RViDeformer: Efficient Raw Video Denoising Transformer with a Larger Benchmark Dataset

In recent years, raw video denoising has garnered increased attention due to the consistency with the imaging process and well-studied noise modeling in the raw domain. However, two problems still hinder the denoising performance. Firstly, there is no large dataset with realistic motions for supervised raw video denoising, as capturing noisy and clean frames for real dynamic scenes is difficult. To address this, we propose recapturing existing high-resolution videos displayed on a 4K screen with high-low ISO settings to construct noisy-clean paired frames. In this way, we construct a video denoising dataset (named as ReCRVD) with 120 groups of noisy-clean videos, whose ISO values ranging from 1600 to 25600. Secondly, while non-local temporal-spatial attention is beneficial for denoising, it often leads to heavy computation costs. We propose an efficient raw video denoising transformer network (RViDeformer) that explores both short and long-distance correlations. Specifically, we propose multi-branch spatial and temporal attention modules, which explore the patch correlations from local window, local low-resolution window, global downsampled window, and neighbor-involved window, and then they are fused together. We employ reparameterization to reduce computation costs. Our network is trained in both supervised and unsupervised manners, achieving the best performance compared with state-of-the-art methods. Additionally, the model trained with our proposed dataset (ReCRVD) outperforms the model trained with previous benchmark dataset (CRVD) when evaluated on the real-world outdoor noisy videos. Our code and dataset will be released after the acceptance of this work.

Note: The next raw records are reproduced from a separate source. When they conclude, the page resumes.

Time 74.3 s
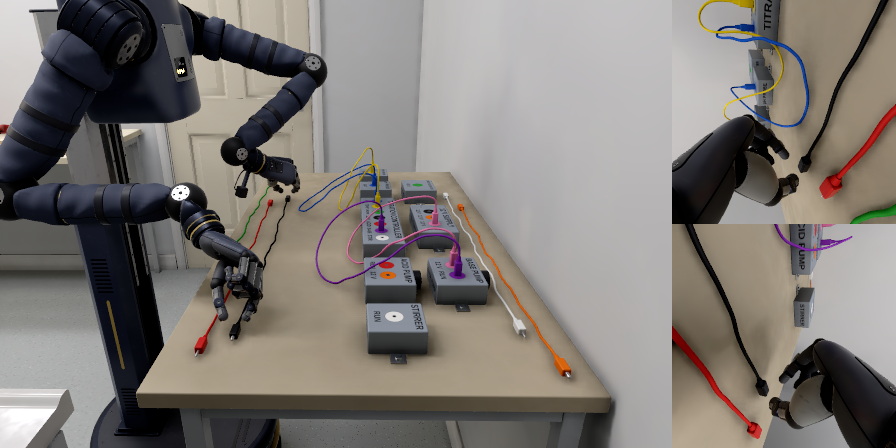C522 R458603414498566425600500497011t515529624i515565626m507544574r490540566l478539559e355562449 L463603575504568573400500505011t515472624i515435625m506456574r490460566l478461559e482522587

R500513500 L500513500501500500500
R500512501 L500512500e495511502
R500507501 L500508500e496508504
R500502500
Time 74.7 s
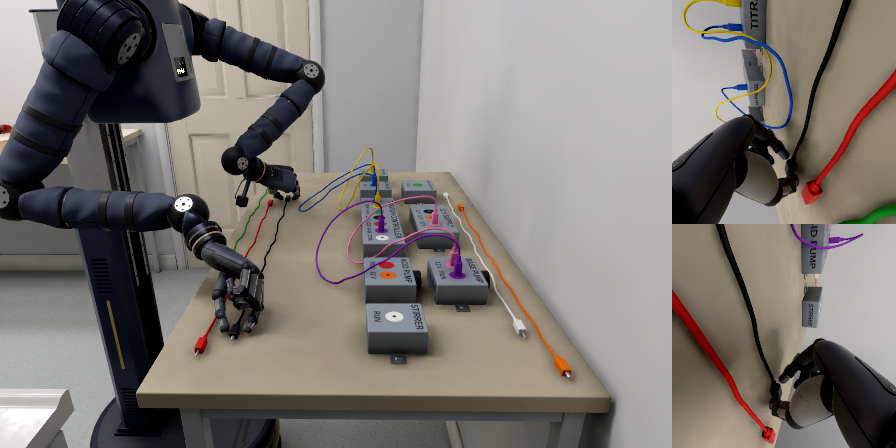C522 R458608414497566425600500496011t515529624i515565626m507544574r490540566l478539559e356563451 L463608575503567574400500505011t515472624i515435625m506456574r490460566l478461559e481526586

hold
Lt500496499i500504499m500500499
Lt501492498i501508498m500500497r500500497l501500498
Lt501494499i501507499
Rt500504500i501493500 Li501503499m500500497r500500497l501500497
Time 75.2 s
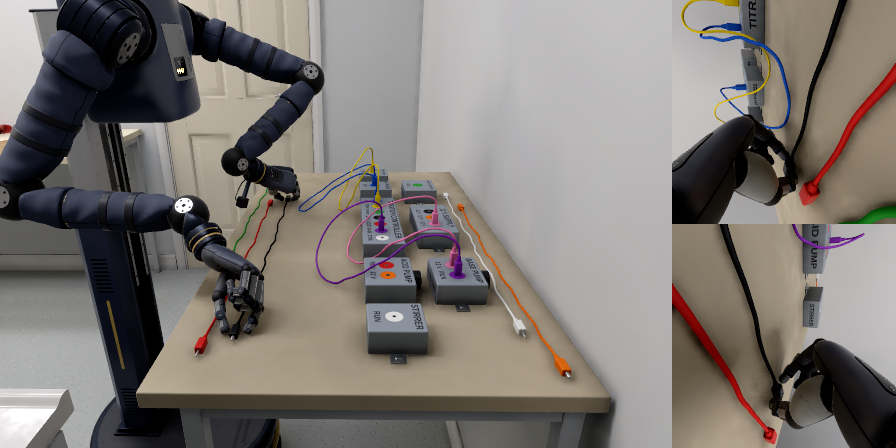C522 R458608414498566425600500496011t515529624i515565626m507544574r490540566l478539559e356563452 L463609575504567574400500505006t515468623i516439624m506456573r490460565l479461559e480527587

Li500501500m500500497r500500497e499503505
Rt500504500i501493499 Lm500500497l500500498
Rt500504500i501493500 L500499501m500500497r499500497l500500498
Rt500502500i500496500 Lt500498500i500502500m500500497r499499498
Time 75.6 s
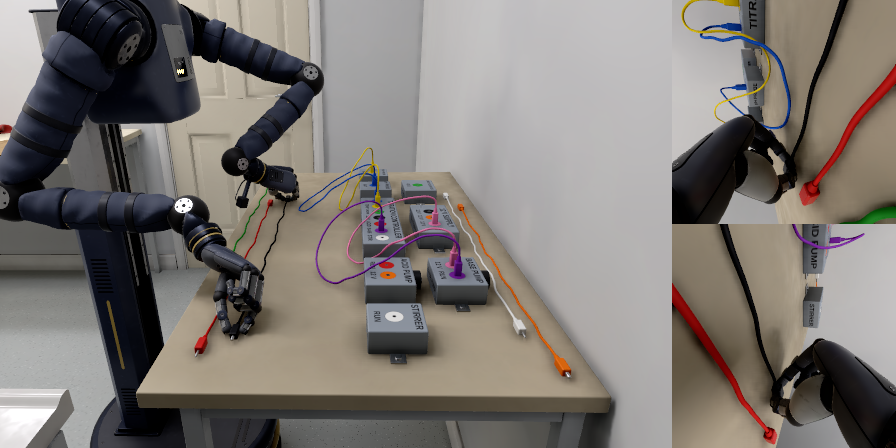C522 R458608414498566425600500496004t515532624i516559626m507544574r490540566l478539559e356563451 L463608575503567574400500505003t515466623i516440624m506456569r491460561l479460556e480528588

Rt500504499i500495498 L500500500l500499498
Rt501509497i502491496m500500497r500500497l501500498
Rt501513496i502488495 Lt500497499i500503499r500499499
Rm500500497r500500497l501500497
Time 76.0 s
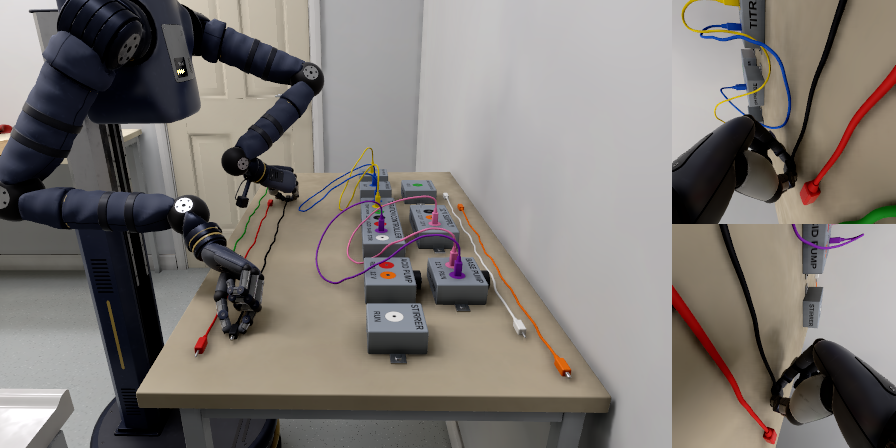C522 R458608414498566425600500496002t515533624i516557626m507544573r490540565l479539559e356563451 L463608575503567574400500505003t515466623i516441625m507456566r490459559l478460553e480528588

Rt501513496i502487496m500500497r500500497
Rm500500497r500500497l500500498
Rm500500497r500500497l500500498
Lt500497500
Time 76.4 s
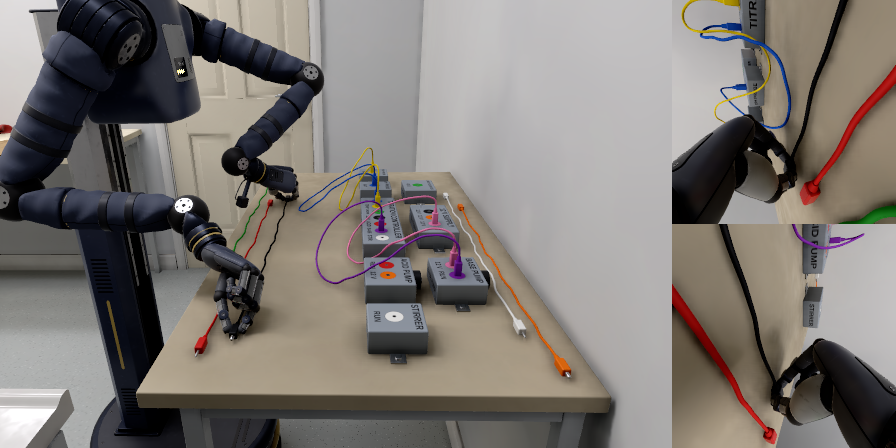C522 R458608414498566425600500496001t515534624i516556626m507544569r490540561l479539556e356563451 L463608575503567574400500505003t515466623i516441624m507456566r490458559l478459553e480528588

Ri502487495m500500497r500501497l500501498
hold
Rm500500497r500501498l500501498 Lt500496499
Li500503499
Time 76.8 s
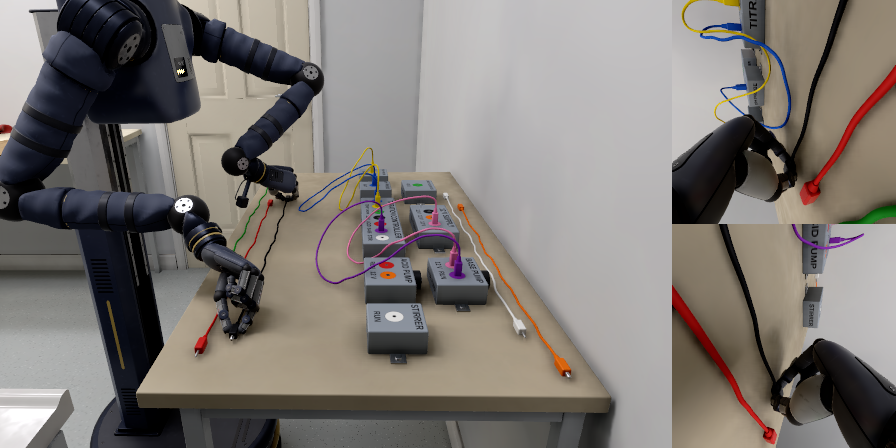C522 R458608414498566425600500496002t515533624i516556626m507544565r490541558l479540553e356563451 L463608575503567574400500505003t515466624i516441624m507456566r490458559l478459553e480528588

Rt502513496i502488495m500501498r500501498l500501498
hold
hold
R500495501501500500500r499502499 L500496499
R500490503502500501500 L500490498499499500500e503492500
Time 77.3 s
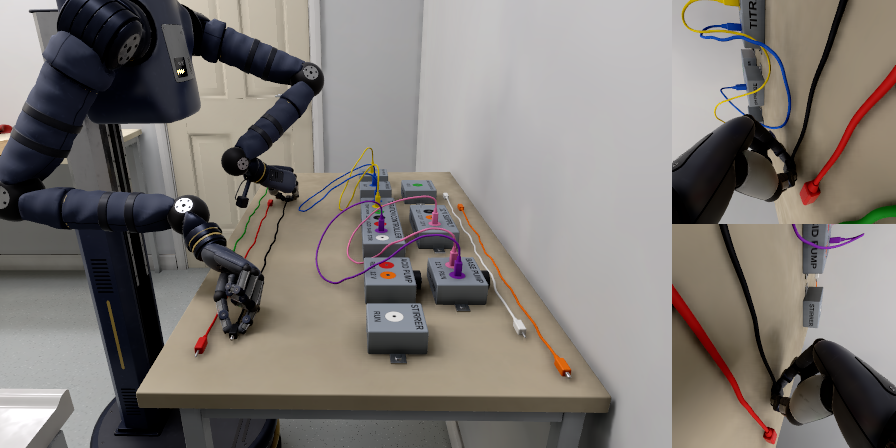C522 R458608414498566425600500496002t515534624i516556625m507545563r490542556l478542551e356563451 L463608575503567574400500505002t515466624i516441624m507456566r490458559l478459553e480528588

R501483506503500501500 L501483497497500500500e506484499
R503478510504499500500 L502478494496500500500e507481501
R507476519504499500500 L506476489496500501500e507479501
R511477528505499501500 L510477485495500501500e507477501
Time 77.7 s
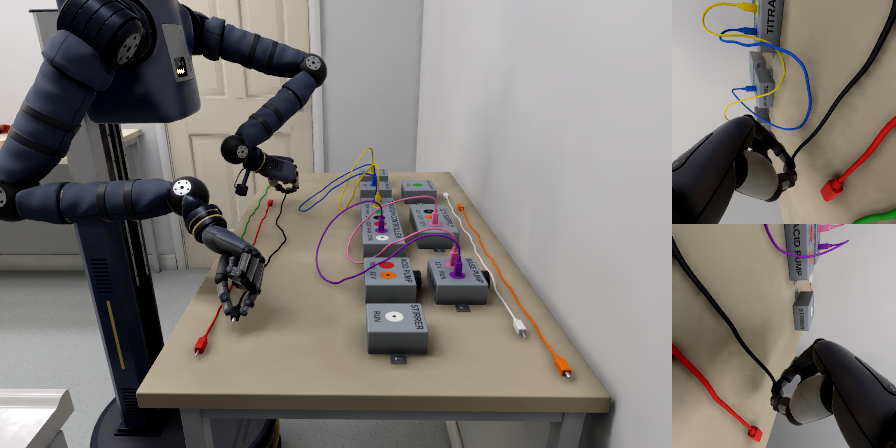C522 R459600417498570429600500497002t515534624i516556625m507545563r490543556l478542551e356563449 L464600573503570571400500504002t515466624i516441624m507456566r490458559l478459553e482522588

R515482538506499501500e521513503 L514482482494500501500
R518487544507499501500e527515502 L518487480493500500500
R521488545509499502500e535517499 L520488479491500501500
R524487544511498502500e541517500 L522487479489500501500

翻译：近年来，原始视频去噪因与成像过程的一致性及原始域中噪声建模的成熟研究而受到更多关注。然而，两个问题仍制约着去噪性能。首先，目前缺乏用于监督式原始视频去噪的大规模真实运动数据集，因为在实际动态场景中捕捉含噪与干净帧存在困难。为解决此问题，我们提出通过高低ISO设置，在4K屏幕上重新录制现有高分辨率视频，以构建含噪-干净配对帧。据此，我们构建了一个包含120组含噪-干净视频的视频去噪数据集（命名为ReCRVD），其ISO值范围为1600至25600。其次，尽管非局部时空注意力有助于去噪，但常导致高计算开销。我们提出一种高效原始视频去噪Transformer网络（RViDeformer），该网络同时探索短距离与长距离相关性。具体而言，我们提出多分支空间与时间注意力模块，从局部窗口、局部低分辨率窗口、全局降采样窗口及邻域参与窗口中探索块相关性，并进行特征融合。我们采用重参数化以降低计算成本。该网络以监督与无监督两种方式训练，在性能上优于现有最先进方法。此外，在真实室外含噪视频评估中，基于所提数据集（ReCRVD）训练的模型优于基于先前基准数据集（CRVD）训练的模型。本工作的代码与数据集将在论文接收后公开。